Ferret v0.14.0

Happy new year!

March 6, 2021 by Tim Voronov


Hello friends,

Belated happy new 2021 year! Hope things will be better and we can finally get back to normal life.

Meanwhile, in between of work, personal lives and anxiety, we’ve managed to bring you some great features with a new release of Ferret - Ferret v0.14.0.

This release contains some syntax updates, DOM API fixes and extra flexibility. Let’s dive in!

What’s added

Support of History API

Before v0.14.0, Page object from the CDP driver, would only return the url that was set during full page load or redirect but ignored all in page navigation using History API (e.g. using react-router).

Starting this relase, the behavior has changed. Now the Page object always returns the url which is in the url-bar of your browser. If you need previous behavior, access url property of the root document.

By other words, page.url and document.url may point to different locations if History API is used on your page.

LET page = DOCUMENT("https://soundcloud.com", { driver: "cdp"}) LET doc = page.mainFrame WAIT_ELEMENT(doc, ".trendingTracks") SCROLL_ELEMENT(doc, ".trendingTracks") WAIT_ELEMENT(doc, ".trendingTracks .badgeList__item") LET song = ELEMENT(doc, ".trendingTracks .badgeList__item") CLICK(song) WAIT_ELEMENT(doc, ".l-listen-hero") RETURN { page: page.url, doc: doc.url }

Support of custom HTTP transport in the HTTP driver

Now it’s possible to provide your custom HTTP transport to the underlying HTTP client (pester) in HTTP driver:

import ( h "net/http" "github.com/MontFerret/ferret/pkg/drivers/http" ) func main() { httpDriver := http.NewDriver( http.WithCustomTransport(&h.Transport{}), ) }

Added LIKE operator

It’s been a part of ArrangoDB Query Language since the beginning, but was not ported to FQL in its early times. And now, LIKE operator has finally landed!
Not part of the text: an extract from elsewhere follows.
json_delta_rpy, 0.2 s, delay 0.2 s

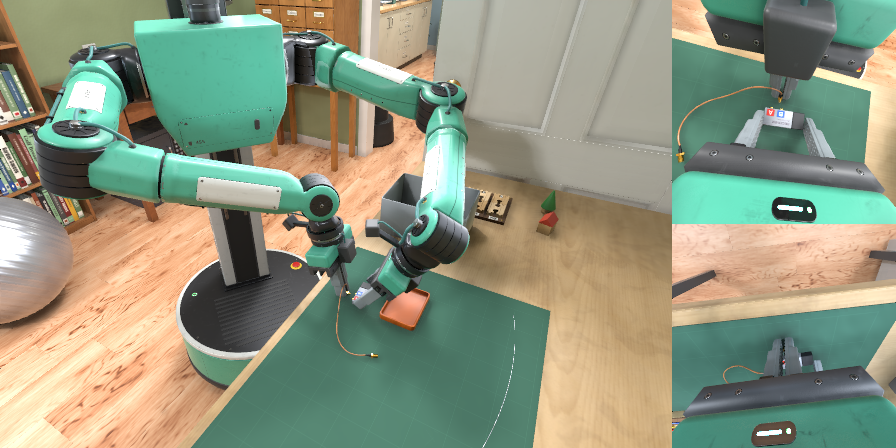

LET values = ( FOR str IN ["foo", "bar", "qaz"] FILTER str LIKE "*a*" RETURN str ) RETURN FIRST(values) NOT LIKE "b**" ? 'failure' : 'success'

As you might noticed, FQL’s implementation has some deviations from its ArrangoDB counterpart: syntax of pattern matching. Ferret is using stadard Unix wildcards.

Support of ignoring page resources

Now you can ignore all the “noise” loaded with your web pages and speed up your scraping by disabling particular files from loading:

LET p = DOCUMENT("https://www.gettyimages.com/", { driver: "cdp", ignore: { resources: [ { url: "*", type: "image" } ] } }) RETURN NONE

You can either use just a type of the resource (stylesheet, script, image, font and etc) or add an url pattern to do it more selectevley.

Support of handling non-200 HTTP status codes in the HTTP driver

This possibility added to the HTTP driver that allows you to handle situation when a target website responds with HTTP code other than 200 but still has content.

LET p = DOCUMENT("https://www.gettyimages.com/", { ignore: { statusCodes: [ { url: "*", code: 418 } ] } }) RETURN NONE

As with ignoring resources, you can either use just a code or add an url pattern to do it more selectevley.

DOCUMENT_EXISTS function

Now you can check if a webpage exists before navigating to it.

RETURN DOCUMENT_EXISTS("www.asdadasda.sds")

What’s fixed

Ok, now, let’s take a look what bugs have been fixed!

  • RAND(0,100) always same result
  • Element.children always returns empty array
  • Passing parameters with a nested nil structure leads to panic

Summary

Thanks everyone who contributed to the project by either providing new feature or fixing bugs or just asking questions!